Волнение Хенчарда и его сбивчивая речь усилили подозрения Фарфрэ, решившего, что все это хитрость и Хенчард пытается заманить его в ближний лес, где можно будет с удобством довершить то, чего он не сделал давеча по каким-то особым соображениям или просто потому, что не хватило решимости. Он хлестнул лошадь.
– Я знаю, что вы думаете, – крикнул Хенчард и побежал за ним в полном отчаянии от того, что бывший друг считает его отпетым негодяем. – Но я не такой, как вы полагаете! – крикнул он хрипло. – Верьте мне, Фарфрэ, я примчался сюда только ради вас и вашей жены. Она в опасности. Больше я ничего не знаю, но вас вызывают домой. Ваш слуга поехал другой дорогой по недоразумению. О Фарфрэ! Не подозревайте меня… Я погибший человек, но я все еще предан вам!
Однако Фарфрэ уже не доверял ему. Он знал, что его жена беременна, но несколько часов назад он оставил ее совершенно здоровой, и ему легче было поверить в преступные замыслы Хенчарда, чем его словам. В свое время он слышал из уст Хенчарда жестокие насмешки; может быть, он насмехается и теперь. Фарфрэ погнал лошадь и вскоре поднялся на плато, лежавшее между Мелстоком и местом его встречи с Хенчардом, уверенный, что, если Хенчард так упорно гонится за ним, значит, он и вправду замыслил недоброе.

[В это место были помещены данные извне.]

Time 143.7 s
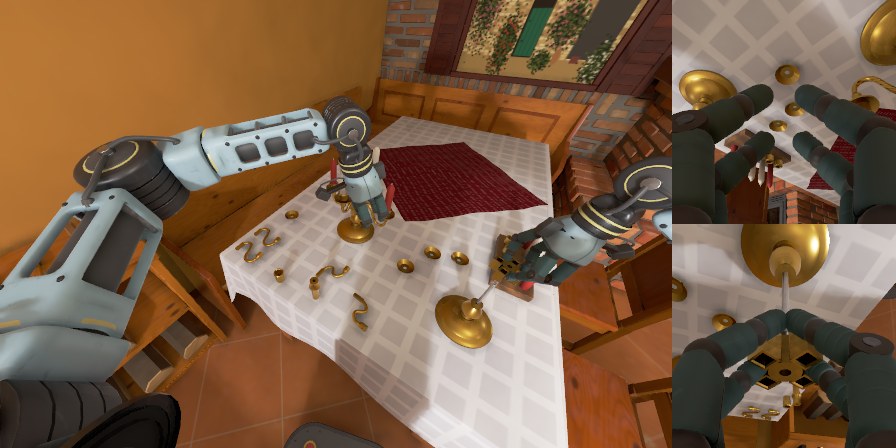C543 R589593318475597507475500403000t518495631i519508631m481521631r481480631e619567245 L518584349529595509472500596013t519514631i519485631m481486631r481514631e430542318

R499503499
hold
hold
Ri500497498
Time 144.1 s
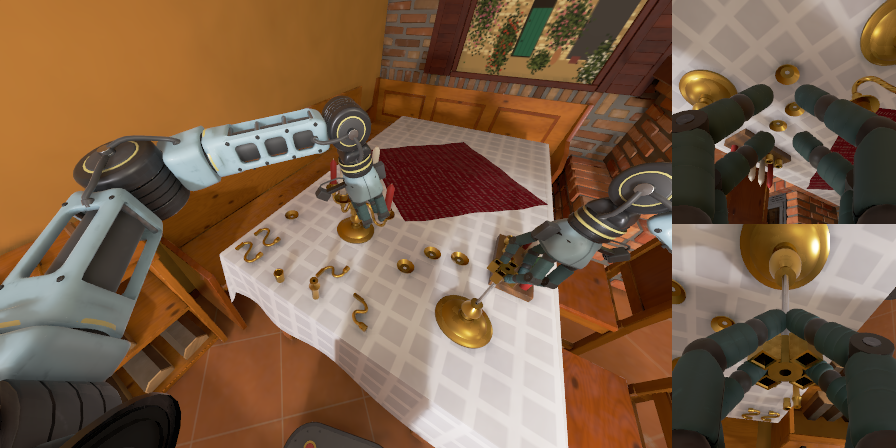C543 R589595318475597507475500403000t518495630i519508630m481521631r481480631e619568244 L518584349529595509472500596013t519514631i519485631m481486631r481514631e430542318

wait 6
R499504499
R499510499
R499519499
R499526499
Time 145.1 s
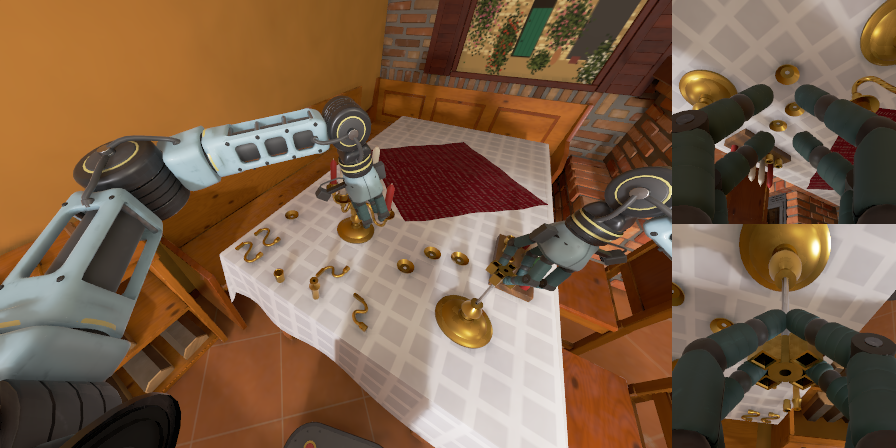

Двуколка и седок уменьшались на глазах у Хенчарда, отчетливо выделяясь на фоне неба; его старания предостеречь Фарфрэ оказались тщетными. На этот раз в небесах не радовались раскаянию грешника. Хенчард проклинал себя, как проклинал бы не слишком щепетильный Иов, как проклинает себя страстный человек, когда теряет самоуважение – свою последнюю душевную опору в гнетущей бедности. К этому он пришел, пройдя через полосу такого душевного мрака, с каким не мог сравниться мрак ближнего леса. Вскоре он зашагал обратно по той же дороге, по какой прибежал сюда.
Он боялся, как бы Фарфрэ, увидев его на обратном пути, не задержался еще дольше.
Придя в Кестербридж, Хенчард снова направился к дому Фарфрэ разузнать, что там происходит. Как только открылась дверь, люди с встревоженными лицами появились в холле, на лестнице и на площадке, и все они, обманутые в своих ожиданиях, горестно говорили: «Ах, это не он!» Посланный за Фарфрэ человек давно вернулся, поняв, что поехал не туда, куда нужно, и все надеялись только на Хенчарда.
– Но разве вы не встретили его? – спросил доктор.
– Встретил… да толку от этого мало! – ответил Хенчард, рухнув на стул у входа. – Он приедет домой не раньше, чем часа через два.
– Хм, – проговорил доктор и снова поднялся наверх.
– Как она? – спросил Хенчард у Элизабет, стоявшей среди других.
– В большой опасности, отец. Она так жаждет увидеться с мужем, что все время мечется в ужасном волнении. Бедная женщина… Боюсь, что они убили ее!
Хенчард несколько секунд смотрел на девушку, движимую глубоким состраданием, точно вдруг увидел ее в новом свете, потом, не говоря ни слова, вышел и отправился в свой уединенный домик. Вот к чему приводит соперничество мужчин, думал он. Смерть заберет себе устрицу, а Фарфрэ и ему достанется только раковина. Но Элизабет-Джейн… В окутавшем его мраке она казалась ему светлой точкой. Ему понравилось ее лицо, когда она отвечала ему с лестницы. Это было любящее лицо, а он теперь всем сердцем желал, чтобы его любило доброе и чистое существо. Она была ему не родная, однако он впервые стал смутно мечтать о том, чтобы полюбить ее, как родную… если только она сама не перестала любить его.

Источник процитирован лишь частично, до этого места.